说到阮籍与嵇康性格的差异,最能体现这种差异的是如何应付钟会。钟会是什么人呢?钟会是一个惯于惹是生非的人。他是魏太尉钟繇之子,从司马懿父子征讨毌丘俭、诸葛诞等有功,被视为心腹,少年得志,趾高气扬。罗贯中《三国演义》描写他与邓艾“二士争功”,应该还是有一些性格根据的。他想找阮籍的岔子,多次就当时的政治形势等问题询问阮籍的意见,阮籍总是烂醉如泥,不能回答他的问题,使得他无从下手,最后只得作罢,两不相犯。就像《杂阿含经》中那只乌龟,将头尾四肢缩藏于壳内,野狗只好又饿又乏地嗔恚而去。嵇康则不同。有一天,钟会又带着几个人来到嵇康住的地方,嵇康正在一棵大柳树下打铁。嵇康既不停下手中的活计,又不与钟会打招呼,完全不理睬钟会。过了一会儿,钟会怏怏离去。嵇康才开口问道:“何所闻而来?何所见而去?”钟会回答说:“闻所闻而来,见所见而去。”于是,他对嵇康怀恨在心,多次在司马昭面前说嵇康的坏话。不久,碰上嵇康好友吕安的哥哥吕巽**吕安的妻子,吕巽恶人先告状,反诬吕安不孝。书生气十足的嵇康却为吕安辩诬。吕巽与钟会相互勾结,沆瀣一气,极力撺掇司马昭把吕安与嵇康双双杀害。

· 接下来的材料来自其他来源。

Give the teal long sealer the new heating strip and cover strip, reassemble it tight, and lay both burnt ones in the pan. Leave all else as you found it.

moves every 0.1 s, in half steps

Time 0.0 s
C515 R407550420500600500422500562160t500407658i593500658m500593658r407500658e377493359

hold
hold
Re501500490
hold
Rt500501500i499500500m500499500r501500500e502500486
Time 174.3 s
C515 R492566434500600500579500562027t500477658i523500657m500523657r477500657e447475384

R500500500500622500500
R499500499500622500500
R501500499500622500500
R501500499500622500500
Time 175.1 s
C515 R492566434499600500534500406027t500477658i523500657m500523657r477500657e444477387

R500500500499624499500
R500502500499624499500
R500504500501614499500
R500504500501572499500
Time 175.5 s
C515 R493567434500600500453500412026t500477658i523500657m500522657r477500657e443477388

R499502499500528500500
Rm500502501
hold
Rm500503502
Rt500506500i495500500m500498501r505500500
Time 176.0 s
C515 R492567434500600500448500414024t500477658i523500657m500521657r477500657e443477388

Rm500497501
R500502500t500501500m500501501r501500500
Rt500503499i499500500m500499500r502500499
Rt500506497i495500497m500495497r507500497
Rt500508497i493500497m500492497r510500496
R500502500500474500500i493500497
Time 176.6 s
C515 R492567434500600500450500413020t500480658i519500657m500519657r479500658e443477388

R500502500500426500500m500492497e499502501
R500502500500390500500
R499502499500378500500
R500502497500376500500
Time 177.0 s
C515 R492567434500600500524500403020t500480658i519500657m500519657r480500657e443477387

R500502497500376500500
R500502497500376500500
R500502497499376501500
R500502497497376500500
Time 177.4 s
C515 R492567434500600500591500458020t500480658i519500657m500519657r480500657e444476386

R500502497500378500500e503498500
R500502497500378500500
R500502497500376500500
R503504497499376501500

嵇康的死是极其悲壮的。赴难的时候,学生数千人和他的兄弟亲戚与他诀别,他神色不变。又问他的哥哥:“我向来弹的琴带来了吗?”哥哥说:“带来了。”于是嵇康顾视日影,接过琴,从容地弹奏了一曲《广陵散》,叹道:“袁孝尼曾经想跟我学《广陵散》,我每每吝惜,不传授给他。《广陵散》从现在起就绝响了!”然后就难。《晋书》本传说:“(康)时年四十,海内之士,莫不痛之。”可见嵇康在社会上声誉之高,影响之大。所幸的是,嵇康死,《广陵散》并未绝。这是袁孝尼的功劳。袁孝尼即袁准,是嵇康的外甥,求嵇康授《广陵散》,未获准,乃窃听,然后默记之。那么,《广陵散》究竟是一部什么样的琴曲呢?原来,此曲是嵇康创作的一部带有政治色彩的琴曲,他假托战国聂政刺韩相侠累之故事,暗喻反魏相司马父子之意,有《井里》《别姊》《亡身》《冲冠》《投剑》《呼幽》《长虹》《发怒》《寒风》《峻迹》《取韩相》等拍名。这样,也就令一向胸怀宽广、磊落坦**的嵇康不得不多了一层顾忌,不得不假托神仙鬼怪之名,说是客居荒野旅店之夜,无头鬼神所授,使之蒙上一层神秘的色彩,以避世人耳目。这是他不肯传授给袁孝尼,直到死才向世人宣示的真正原因。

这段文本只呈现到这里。